Far As The Curse Is Found

What is our fascination with restoring old things? You’ve see thousands of DIY ideas on Pinterest for restoring beat up furniture. And how to restore old cars has it’s own TV show. There’s something beautiful about restoration, about returning something to its original luster. The very act of renewing a broken or old item brings satisfaction and joy—in both the process and the finished work.

Do you know that’s how God feels about restoring the world He made? Satisfaction and joy, today and in the finished work at Christ’s return. When sin entered the world, four relationships became broken:

  • We lost fellowship with God because our representatives Adam and Eve sinned
  • We lost our own identity and became psychologically alienated from ourselves, resulting in anxiety, confusion and mental illness
  •  We lost relational connection with others becoming lonely and fighting and blaming
  •  Physically, our bodies now become sick and die**

If you were to sum up all the problems of the world, they would fall into one or more of these named categories (theological, psychological, social, or physical).

In satisfaction and joy, the restoration is coming and will come to fruition under the perfect care of God.

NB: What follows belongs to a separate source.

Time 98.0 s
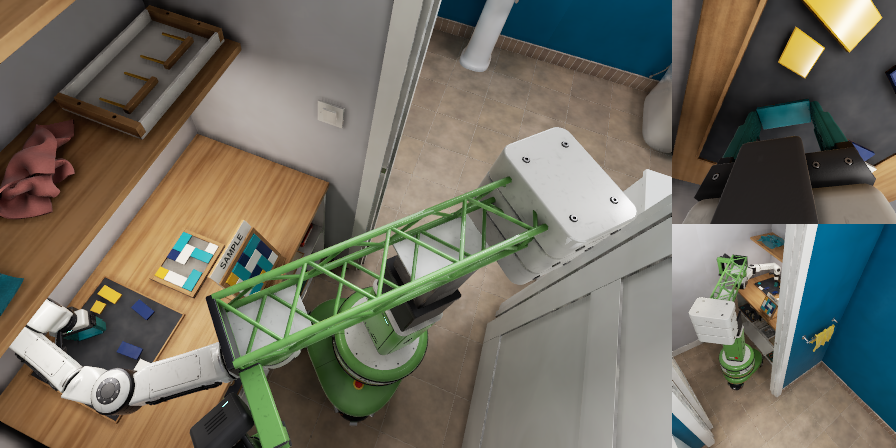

God is in the process of restoring all things to Himself (Acts 3:20) and when Christ comes again, each alienation will be fully reconciled. Can you imagine? The last enemy will be death itself! (1 Corinthians 15:26).

So, today we live to participate with God in restoring all things:

  •  We lift up Jesus in our own hearts and before men and women that we might repent and be reconciled to God
  •  We find our identity as sons and daughters, no longer orphans (Galatians 3:4, 5). And we comfort and care for those in emotional distress
  •  We strive with the Spirit to have unity with others and we seek the peace of the land
  •  And finally we fight disease and care for the infirmed

In these ways, we join the Trinity in bringing God’s Kingdom—His restoration—on earth as it is in Heaven. Evangelism is restoration work. Providing wise counsel is restoration work. A helping hand, a cup of cold water, soothing a child, overlooking an offense, changing a bandage—all restoration work.

Finally, we look forward to the day of complete restoration, when the lion will lie down with the lamb, when all brokenness is healed, when the King returns for His bride.

In The Lord of Rings, Gandalf asks, “Is everything sad going to come untrue?” Yes, by God’s grace, it is! Until then, we wait with eager expectation and sing with the chorus:

No more let sins and sorrows grow, Nor thorns infest the ground;
He comes to make his blessings flow
, Far as the curse is found”

Joy to the world!

(**I first heard of the “four curses” from a taped sermon by Francis Schaeffer. And Tim Keller also expands on these “alienations” in his work.)